The Brief
Create a design system to reflect The Olympics' new brand strategy.
Olympics have recently developed their brand strategy to be human centric, but their digital experience does not communicate their new brand values. We were asked to bring their new brand to life with a new design system and website to reflect this.
The new branding had been designed for print and their digital experience was not taken into account, leaving the website feeling static, clinical, sterile and formal.
The aim is to improve engagement within the olympics between games ‘flame to flame’, make their site more modern and youthful, targeting ‘convenient conversationalists and encouraging users to act on their interests.
Key Stakeholders:
Mariya Kutmanova – Senior Manager, Brand Strategy
Jenny Deiana – Product Strategy
Sagi Chaitas – Senior UX Manager
Raluca Dan – Brand Manager
Mark Carubia – Head of Product
This Place Team:
Elliott Holman – Design Director
Jess Sarsfielf-Desai – Project Manager
Sophie Kakoulli – Product Designer
Marina Mylonadis – Junior Product Designer
Phase 1
Discovery Phase
For the first four weeks of the project, we conducted the discovery phase which consisted of 3 parts.
UX Audit
We conducted a UX audit of their entire site and mobile app and identified a range of opportunities where their brand strategy can be brought out into the design.
Cross Sector Benchmarking
We conducted a cross sector benchmarking of direct and indirect competitors, pointing out features and elements that are relevant to their strategic ambition.
Interviews
We interviewed 9 internal key stakeholders across the IOC, OCS and CSD.
UX Audit
We identified several areas where the website was lacking their new brand strategy and identified opportunities for each one before going into more detail about the UX and UI, e.g people centricity. Athlete pages are too formal and impersonal and they can go further in humanising athletes and sports.

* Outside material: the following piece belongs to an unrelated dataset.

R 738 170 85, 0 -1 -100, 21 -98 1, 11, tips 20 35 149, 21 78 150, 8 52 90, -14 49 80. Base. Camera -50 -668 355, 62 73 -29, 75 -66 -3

Then went into the experience audit. Uncovered a broad range of UX and UI issues:
– Navigation and architecture e.g missing headers
– Editorial e.g long titles
– Layout
– Inconsistencies
Cross Sector Compare & Contrast
We looked at both near field examples such as London Marathon, Red Bull, F1, and far field examples such as the BBC design system, IBM and a Chanel campaign. There was not a single example that does things perfectly but we focused on elements that are relevant to the Olympics and its strategic ambition.
Interviews
The objective of the interviews was to unpack the current digital experience on web and app to identify what’s working well and what needs to evolve. We asked questions around the current digital experience, the design system process and drew out aspirations and ambitions.
Experience & Design
"I don't know if they get what they expect but they certainly don't get what they want"
Design Process
"We need to review the whole process, it's a pain point for everyone"
Strengths & Opportunities
"The unique history, brand and ethos of the Olympics needs to shine through design"
Ambition & Success
"I just want to feel like it's alive, a living thing that evolves every second..."
Outcome of Discovery Phase
The outcome of the discovery phase, auditing and interviews was that we also uncovered needs of the Olympics on areas outside our scope of this project, such as the information Architecture that would need to be tackled at some point, and used this as a basis for pitching to them for new projects.
Phase 2
Define Phase
In this phase, we explored the Olympic digital experience vision and principles. The principles were made to be used as pillars we could refer to while we are designing and we laid out the design implications.
Relevant
“Be relevant to me, my journey, and what interests me, be authentic and human, be my friend.”
Accessible
“Be accessible to me and everyone, be universal and inclusive, open, easy to find and easy to consume.”
Inspirational
“Inspire me to live Olympic, share the stories of others, connect me with those on the same journey.”
Participatory
“Be part of a conversation with me, be an active participant instead of a passive publisher.”
Immersive
“Immerse me in the Olympics, help me to connect me with the joy, the pain and everything in between.”